“Escribir
es como jugar. Uno juega a ser otro, a ver las cosas con la mirada ajena. Juega
a que viaja por la geografía o por el tiempo. Juega a no tener los miedos que
tiene, a aprender miedos distintos. Tal vez el propio bosque narrativo sea
siempre el mismo, pero uno prueba a ir por distintos caminos. Es como perderse
en un jardín que se conoce desde la infancia”. Quien así se expresa es el
escritor, periodista y guionista de historietas argentino Pablo de Santis
(1963). Graduado como Licenciado en Letras en la Universidad de Buenos Aires,
actualmente es académico de número de la Academia Argentina de Letras y su obra
goza de una muy buena recepción tanto por parte del público lector como de la
crítica literaria. Ha publicado, entre otros libros, las novelas “El palacio de
la noche”, “La traducción”, “Filosofía y Letras”, “El teatro de la memoria”, “El
calígrafo de Voltaire”, “El enigma de París”, “Los anticuarios” y “Crímenes y
jardines”; y los volúmenes de cuentos “Rey secreto” y “Trasnoche”. También es autor
de más de diez libros para adolescentes, entre los que pueden mencionarse “Lucas
Lenz y el Museo del Universo”, “Enciclopedia en la hoguera”, “El inventor de
juegos”, “El buscador de finales” y “El juego de la nieve”. En 1995 publicó el
álbum “Rompecabezas”, que reúne una parte de las historietas que hizo con el
dibujante Max Cachimba (1969) para la revista “Fierro” de la que fue jefe de
redacción. Además, dirigió la colección “Enedé. Narrativa dibujada”, en la que
se publicaron clásicos de la historieta argentina, así como las colecciones
para adolescentes “La movida” y “Obsesiones”, y escribió varios ensayos sobre
el género de las historietas entre ellos “Rico Tipo y las chicas de Divito” y “La
historieta en la edad de la razón”. Traducido a más de diez idiomas, De Santis
ha incursionado a lo largo de su obra, tanto en sus novelas y cuentos como en
las historietas, en los géneros fantástico y de ciencia ficción orientados
hacia el género policial. “El cuento es un teatro de papel: un escenario apenas
insinuado, unos pocos personajes, una historia que los cobija y ordena. Una vez
que comienza su breve función, orienta su delicado mecanismo hacia la sorpresa”,
ha dicho en alguna oportunidad. “El piso de arriba”, cuento que sigue a
continuación se inscribe en esa dirección.
EL PISO DE ARRIBA
- Puede pasar, si quiere hablar con la directora -dijo la secretaria.
La señora Rojo tomó de la mano a su hijo, pero la secretaria intervino:
- Mejor que Matías se quede acá, así charlan tranquilas.
La señora Rojo pasó a la dirección. En un rincón estaba la bandera de ceremonias. En la pared, un retrato de San Martín, ya viejo y envuelto en una capa. En una vitrina, trofeos de torneos escolares. La directora parecía recién venida de la peluquería, con claritos y todo; en cambio ella había salido a la calle sin tiempo para peinarse. La directora le sonrió y la invitó a sentarse.
- No quiero sentarme -dijo la señora Rojo-. Es la tercera vez que ese chico Verón le pega a mi hijo. La semana pasada lo empujó por las escaleras. Le lleva una cabeza, pesa el doble.

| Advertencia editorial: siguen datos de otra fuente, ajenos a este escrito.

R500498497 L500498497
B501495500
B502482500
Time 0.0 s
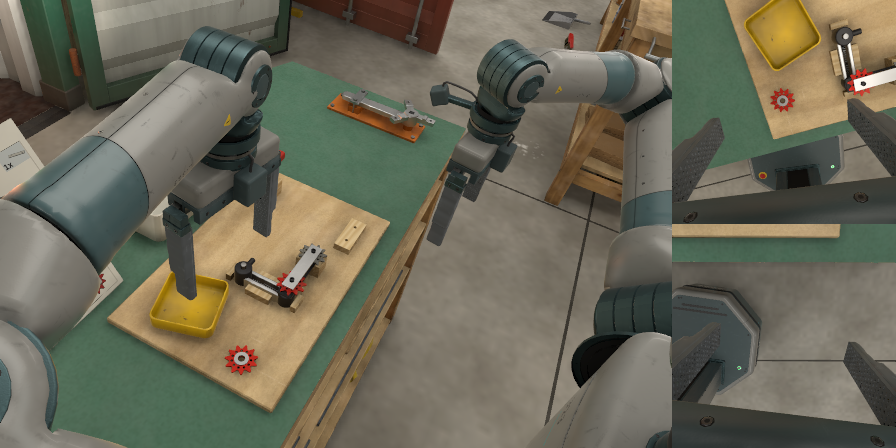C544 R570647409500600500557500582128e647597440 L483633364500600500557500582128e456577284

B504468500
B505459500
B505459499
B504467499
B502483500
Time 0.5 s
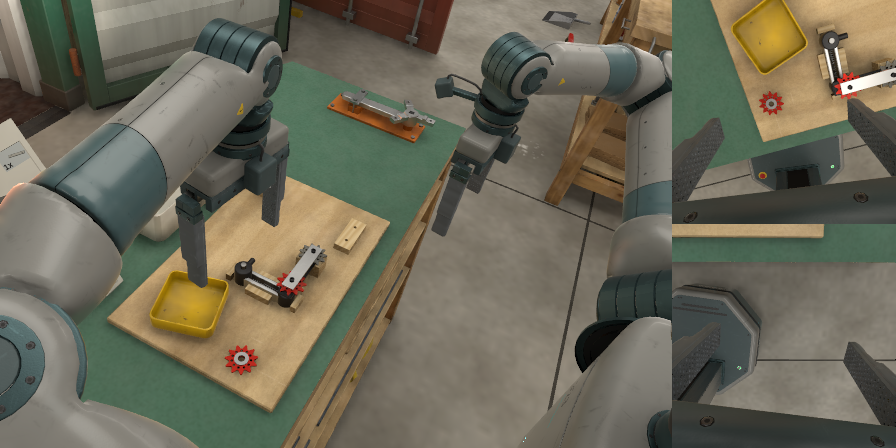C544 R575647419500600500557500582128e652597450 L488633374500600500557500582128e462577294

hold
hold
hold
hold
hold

Un día lo va a matar. ¿Qué esperan para cambiarlo de escuela?
La directora juntó sus muñecas, como si las tuviera esposadas.
- Atada de pies y manos, señora Rojo. No es tan sencillo. ¿Sabe los trámites que hay que hacer para cambiar a un chico de escuela?
- Verón es un chico violento.
- No hay que estigmatizarlo. Tenga en cuenta que viene con muchos problemas familiares.
- El mío también tiene problemas familiares. Este año nos cambiamos de ciudad. Casa nueva, colegio nuevo, ciudad nueva. Y no pasa un día sin que Verón le pegue.
- Lo que pasa es que Verón tiene necesidad de comunicarse.
- Que le compren un celular.
- Los varones son muy físicos. Se expresan con el cuerpo.
- Yo me voy a expresar con una denuncia en el distrito escolar.
La directora dio un respingo en la silla.
- Tenga en cuenta que Matías es nuevo, tiene que adaptarse, hacerse conocer. Déjeme hablar con los padres del otro alumno y con la psicopedagoga. Alguna solución encontraremos -dijo la directora.
Había algo en el tono que abarcaba siglos y distancias: si los grandes imperios del mundo habían caído, si las lejanas estrellas terminarían por apagarse, por qué no se iba a disolver aquel pequeño problema escolar.
- Hable con quien quiera, pero no deje que Verón le vuelva a pegar. Ya tenemos problemas suficientes. Matías no duerme una sola noche entera por…
La señora Rojo se mordió el labio. No quería que fuera precisamente su hijo el que apareciera como problemático.
- ¿Por qué no puede dormir su hijo, señora Rojo? -preguntó la directora.
- Porque sabe que al día siguiente lo tiene que ver a Verón.
La señora Rojo salió de la dirección, tomó de la mano a su hijo y se lo llevó.
El señor Rojo llegó tarde, después de que Matías se hubiera ido a la cama. Su esposa le calentó un poco de sopa de verduras en la hornalla y una pata de pollo en el microondas.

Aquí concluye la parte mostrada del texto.